Autosomal dominant hypophosphatemic rickets (ADHR) is a rare metabolic bone disease with variable clinical presentation, caused by pathogenic variants in the FGF23 gene. The disease typically manifests in childhood with growth retardation and rickets symptoms, but may also be diagnosed in adolescence or adulthood with atypical symptoms. We present a 14-year and 5-month-old female patient who presented with bilateral sacral insufficiency fractures following a subtle onset without a history of trauma. Diagnostic tests revealed findings consistent with hypophosphatemic rickets and a de novo heterozygous c.526C>T (p.Arg176Trp) variant in the FGF23 gene, leading to a diagnosis of ADHR. The patient had no significant history of rickets during childhood.
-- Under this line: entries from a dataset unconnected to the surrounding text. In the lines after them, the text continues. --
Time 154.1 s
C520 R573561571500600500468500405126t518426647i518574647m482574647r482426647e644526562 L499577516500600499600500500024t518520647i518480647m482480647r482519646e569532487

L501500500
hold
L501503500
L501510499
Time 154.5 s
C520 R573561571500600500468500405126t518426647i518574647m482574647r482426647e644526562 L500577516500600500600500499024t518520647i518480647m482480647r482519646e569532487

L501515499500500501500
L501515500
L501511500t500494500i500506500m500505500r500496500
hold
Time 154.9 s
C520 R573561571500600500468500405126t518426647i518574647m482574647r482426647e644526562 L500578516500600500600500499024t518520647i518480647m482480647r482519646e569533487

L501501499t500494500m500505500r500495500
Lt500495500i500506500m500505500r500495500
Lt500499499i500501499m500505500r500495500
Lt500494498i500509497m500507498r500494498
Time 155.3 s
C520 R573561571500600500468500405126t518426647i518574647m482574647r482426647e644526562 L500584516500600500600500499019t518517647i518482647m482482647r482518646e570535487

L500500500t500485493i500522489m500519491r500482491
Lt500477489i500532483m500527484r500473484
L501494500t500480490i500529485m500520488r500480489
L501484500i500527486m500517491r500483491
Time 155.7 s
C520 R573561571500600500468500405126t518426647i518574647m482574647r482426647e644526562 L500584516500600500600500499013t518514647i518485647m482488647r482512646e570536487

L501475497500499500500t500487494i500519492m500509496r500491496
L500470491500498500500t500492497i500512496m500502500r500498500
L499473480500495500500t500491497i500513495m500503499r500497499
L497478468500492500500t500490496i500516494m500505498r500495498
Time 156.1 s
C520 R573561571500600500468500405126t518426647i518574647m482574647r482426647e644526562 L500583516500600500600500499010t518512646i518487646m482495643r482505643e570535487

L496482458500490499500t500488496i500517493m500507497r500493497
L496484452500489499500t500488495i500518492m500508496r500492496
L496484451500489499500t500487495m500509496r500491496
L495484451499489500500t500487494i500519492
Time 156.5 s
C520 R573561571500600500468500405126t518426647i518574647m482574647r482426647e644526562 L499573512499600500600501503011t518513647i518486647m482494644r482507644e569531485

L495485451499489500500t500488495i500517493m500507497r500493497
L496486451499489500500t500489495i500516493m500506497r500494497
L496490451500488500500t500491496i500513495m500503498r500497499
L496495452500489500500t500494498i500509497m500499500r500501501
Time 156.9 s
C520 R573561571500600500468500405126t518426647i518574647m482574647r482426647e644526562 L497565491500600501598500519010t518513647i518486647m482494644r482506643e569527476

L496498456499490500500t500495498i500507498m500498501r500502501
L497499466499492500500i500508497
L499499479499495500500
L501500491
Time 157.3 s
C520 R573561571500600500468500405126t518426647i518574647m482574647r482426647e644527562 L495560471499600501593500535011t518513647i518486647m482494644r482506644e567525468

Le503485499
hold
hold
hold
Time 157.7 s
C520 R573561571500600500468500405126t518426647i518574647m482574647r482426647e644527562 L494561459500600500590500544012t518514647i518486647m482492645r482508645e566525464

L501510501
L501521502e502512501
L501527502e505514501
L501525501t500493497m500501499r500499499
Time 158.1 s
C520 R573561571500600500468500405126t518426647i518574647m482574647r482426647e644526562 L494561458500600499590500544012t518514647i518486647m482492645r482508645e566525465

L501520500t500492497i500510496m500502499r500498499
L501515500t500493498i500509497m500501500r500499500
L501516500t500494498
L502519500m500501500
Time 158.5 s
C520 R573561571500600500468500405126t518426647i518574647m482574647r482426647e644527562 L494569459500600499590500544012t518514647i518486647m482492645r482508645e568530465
She had lived for approximately one year with complaints of progressive pain in the lower lumbar region, which worsened with walking and sitting, without receiving a diagnosis. Bilateral sacroiliac insufficiency fractures and hypophosphatemia were detected, and genetic analysis was performed. The patient underwent bilateral sacroiliac fracture fixation by pediatric orthopedics, and phosphate and active vitamin D (calcitriol) therapy was initiated by pediatric endocrinology. Clinical symptoms improved significantly during follow-up. Due to its genetic and clinical heterogeneity, autosomal dominant hypophosphatemic rickets (ADHR) is a disease that can cause delays in diagnosis. The number of cases reported in the literature associated with this variant is limited, and this is, to the best of our knowledge, the first report of an adolescent with ADHR diagnosed with bilateral sacral insufficiency fractures. This case is important for raising awareness of ADHR and highlighting the broad clinical spectrum of the disease. Sharing the diagnostic and treatment processes will be helpful for clinicians encountering this rare disease.